Cons of a personal pension

They don't offer the extra money in the form of employer contributions that workplace pensions provide and their management charges may be higher.

You'll need to decide which pension provider best suits your needs and offers the best range of investments and tools.

Personal pension investments

How much money you have at retirement partly depends on the funds the pension is invested in. Most people opt for the scheme's default fund, but you can choose cautious or adventurous funds, depending on your attitude to risk.

Self-invested personal pensions (Sipps) offer a wider choice of investment. Our guide to Self-invested personal pensions has more details on Sipps.

Converting your personal pension

Most people traditionally converted their pension pot into an annuity, which is a fixed sum of money paid out each year until you die. How much you get each year depends on your contributions, investment performance and your circumstances.

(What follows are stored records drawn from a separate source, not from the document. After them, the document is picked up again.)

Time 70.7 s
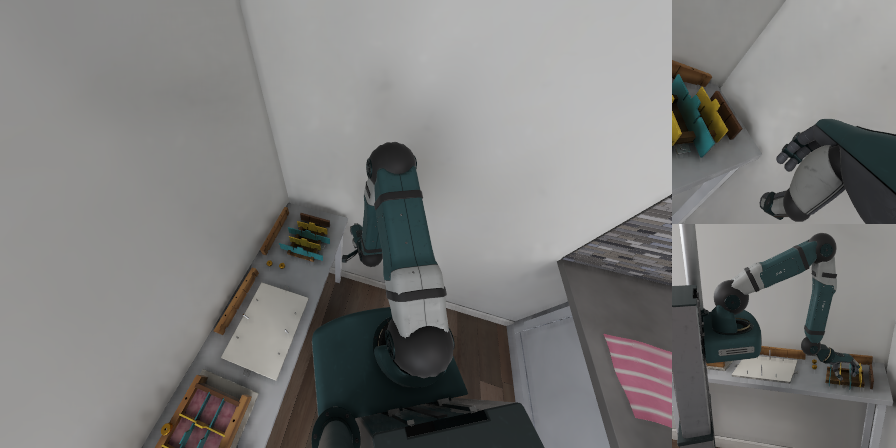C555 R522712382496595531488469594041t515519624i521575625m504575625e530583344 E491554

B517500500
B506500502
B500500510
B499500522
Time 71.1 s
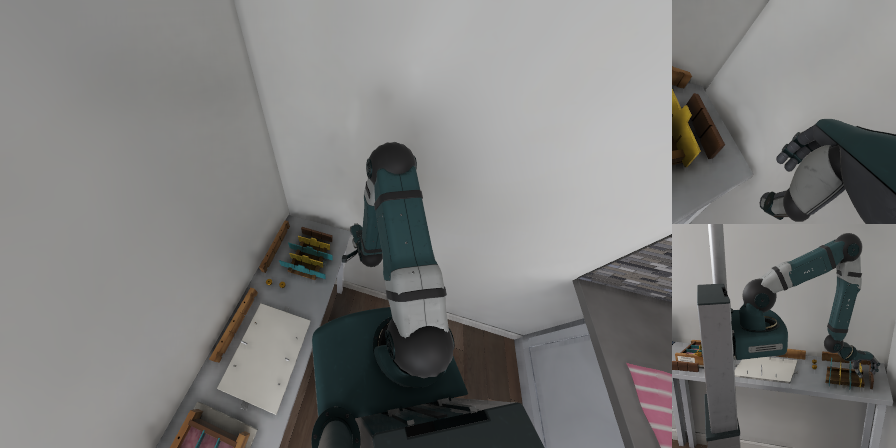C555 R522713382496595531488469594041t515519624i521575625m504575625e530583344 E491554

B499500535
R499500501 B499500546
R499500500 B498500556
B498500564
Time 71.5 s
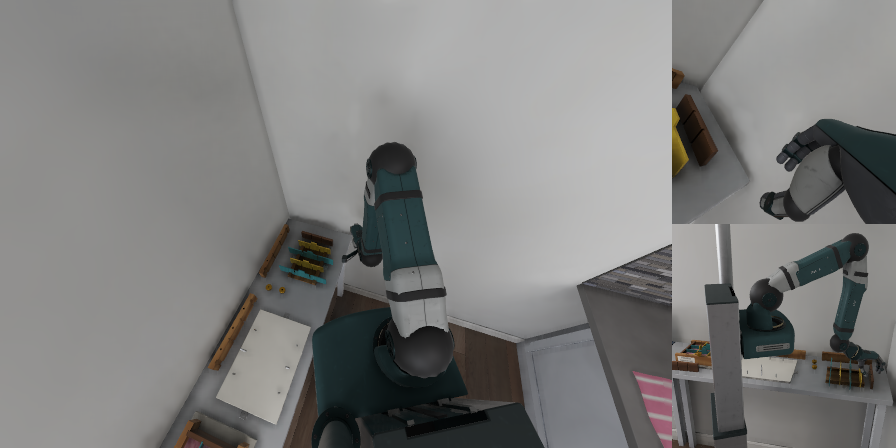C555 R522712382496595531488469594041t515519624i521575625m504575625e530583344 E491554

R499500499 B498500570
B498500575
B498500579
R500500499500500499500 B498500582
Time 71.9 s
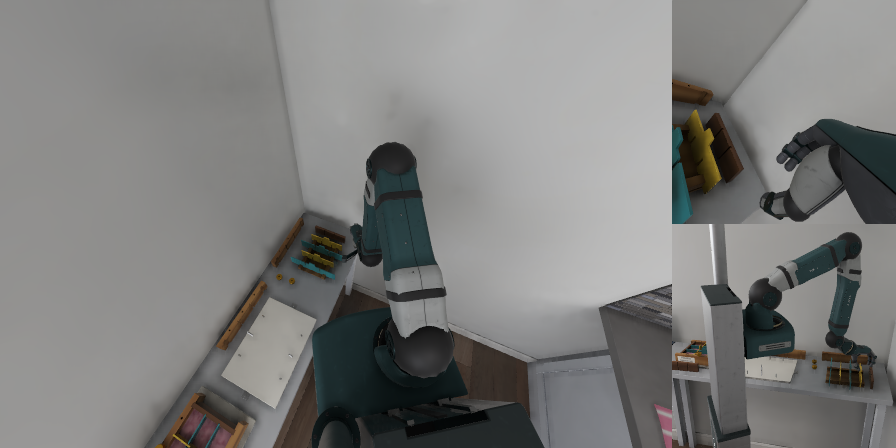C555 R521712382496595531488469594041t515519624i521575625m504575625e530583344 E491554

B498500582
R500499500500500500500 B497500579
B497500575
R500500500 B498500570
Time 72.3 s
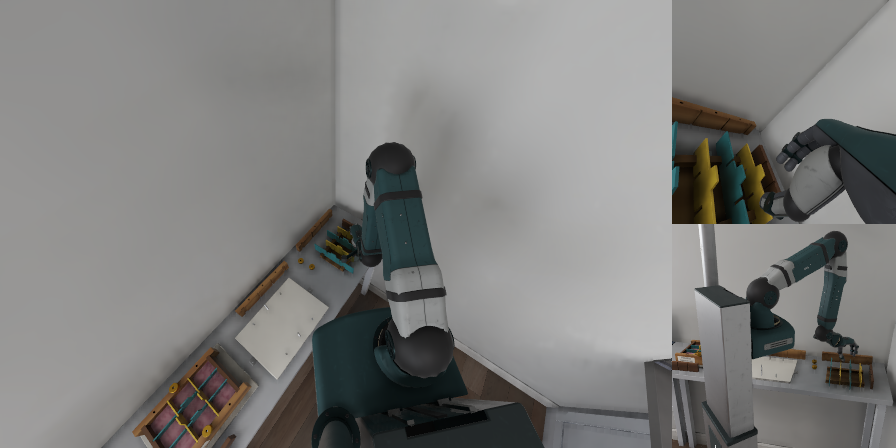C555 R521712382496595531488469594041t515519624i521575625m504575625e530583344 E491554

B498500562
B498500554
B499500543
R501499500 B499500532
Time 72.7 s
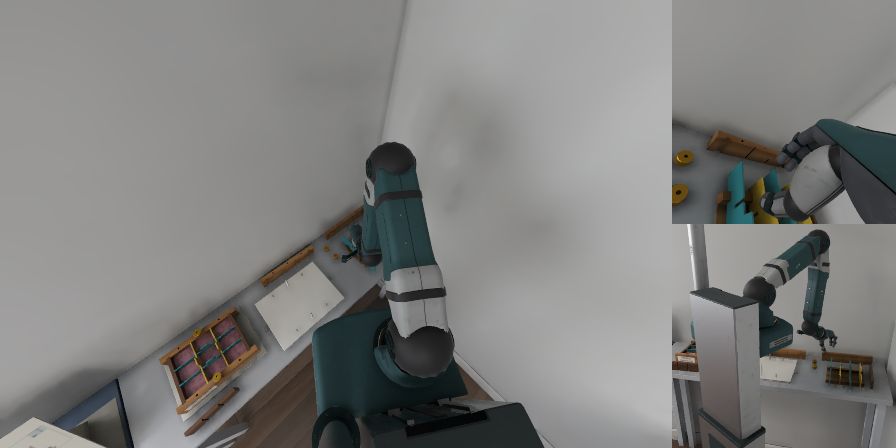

For example, you can get a better rate if you suffer from ill health. To learn more about how annuities work, visit our guide, what is an annuity?

You could opt for income drawdown, where your pension pot remains invested and you take money out each year. This is less predictable, as it depends on stock market performance. Since April 2015, you have been able to withdraw all the money, although it will be taxed as income.

Check out our guide for the full list of pension income options.

Self-invested personal pensions

These offer more control and wider investment choice than personal pensions. You can select funds and invest in areas like commercial property.

Sipps offer the same tax relief as personal pensions. They are particularly useful for people with commercial premises, because they can free up funds to reinvest. Sipps also provide inheritance tax benefits.